Physical Attraction Pride Flag

Sexual Attraction is the term many people are most familiar with, referring to a desire to have sexual contact with another individual. This may involve intercourse, as well as other forms of sexual contact, and is often associated with giving and/or receiving pleasure. Sexual attraction can be related to nearly any physical characteristic, including appearance, clothing, voice, movements, or body language. Sexual attraction can also be inspired by other forms of attraction, both emotional and physical.

Aesthetic Attraction is an attraction to an individual’s appearance. This attraction is distinct from sexual attraction in that it does not inherently lead to desire for sexual contact with the object of aesthetic attraction. Instead, aesthetic attraction describes a desire to observe another individual, the same way one might observe a painting or a sunset. In allosexual folx, this is often paired with sexual attraction, but doesn’t have to be!

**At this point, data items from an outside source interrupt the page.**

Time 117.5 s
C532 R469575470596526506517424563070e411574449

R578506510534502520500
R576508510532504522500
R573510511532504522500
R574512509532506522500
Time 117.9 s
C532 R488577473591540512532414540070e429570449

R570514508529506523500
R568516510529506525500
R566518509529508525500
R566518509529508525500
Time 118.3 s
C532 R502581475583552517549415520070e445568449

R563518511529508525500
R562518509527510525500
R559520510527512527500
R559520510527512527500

Sensual Attraction is attraction based on the senses, most often touch. Generally, this refers to a desire for non-sexual intimacy with another -- such as cuddling, massage, or playing with someone’s hair. This intimacy or comfort might also be derived from the way someone smells or the sound of their voice. Basically, sensual attraction is most easily understood to be a desire for casual intimacy that need not evolve into something sexual -- snuggling while sleeping, cuddling on the couch to watch a movie, or getting a shoulder rub after a hard day at work.

Emotional Attraction

Emotional attraction describes attraction to non-physical aspects of another individual, usually rooted in an emotional response to their presence that does not necessarily involve a desire for physical contact.

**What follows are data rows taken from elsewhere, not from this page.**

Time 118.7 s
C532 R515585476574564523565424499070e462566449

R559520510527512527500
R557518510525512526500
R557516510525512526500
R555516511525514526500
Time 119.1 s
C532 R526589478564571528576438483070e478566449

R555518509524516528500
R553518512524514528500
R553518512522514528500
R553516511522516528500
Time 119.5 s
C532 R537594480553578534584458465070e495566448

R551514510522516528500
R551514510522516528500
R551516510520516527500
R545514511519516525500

Image of the emotional attraction pride flag. A circular section set in a teal-gray field contains wide stripes, from top to bottom, colored light pink, dark pink, purple, and black. Overtop the stripes is a rainbow three leaf clover

Emotional Attraction Pride Flag

Romantic Attraction is the most commonly understood form of emotional attraction. This is a desire to form a romantic relationship with someone -- a somewhat hard to define term, which usually involves both emotional and physical closeness, sharing of burdens, cohabitation, and mutual support. Romantic relationships can, but do not need to, involve sexual intimacy. Usually, it’s up to a particular grouping of people whether or not they would define their relationship as romantic.

Platonic Attraction is a desire to form a friendship with another individual. These connections can be deep, meaningful, and lifelong, but are usually considered distinct from romantic attraction. If you’ve ever had a “friend crush” on someone -- a strong desire to hang out and get to know one another better, even if your unaligned schedules make that difficult -- then you can get an idea for this sort of attraction!

Queerplatonic Attractionis a term used to describe relationships that blur the line between romantic and platonic relationships. Queerplatonic tends to describe long, committed relationships between two people which operate outside the societal criteria for a romance or a friendship, adopting aspects of each.  An example of this would be two lifelong friends deciding to buy a home and raise a child together. While the two might not experience romantic or sexual attraction to one another, their decision to make such lifelong decisions outside the model of marriage or romantic relationship might define their attraction to one another as “queerplatonic.” This is something of a catch-all term for the models of attraction and relationships which fall outside societal expectations.

Tertiary Attraction

Beyond physical and emotional attraction are a variety of tertiary attractions, also called erriattractions.  Sometimes defined as anything outside of sexual or romantic attraction, this is an extremely long list that I don’t have space to go into here -- so I highly recommend reading more here!

Conclusion

Attraction is complicated and multi-faceted. Writing with the split attraction model in mind can be a powerful way to better understand your ace characters, and get a deeper understanding for just how complicated human attraction can be!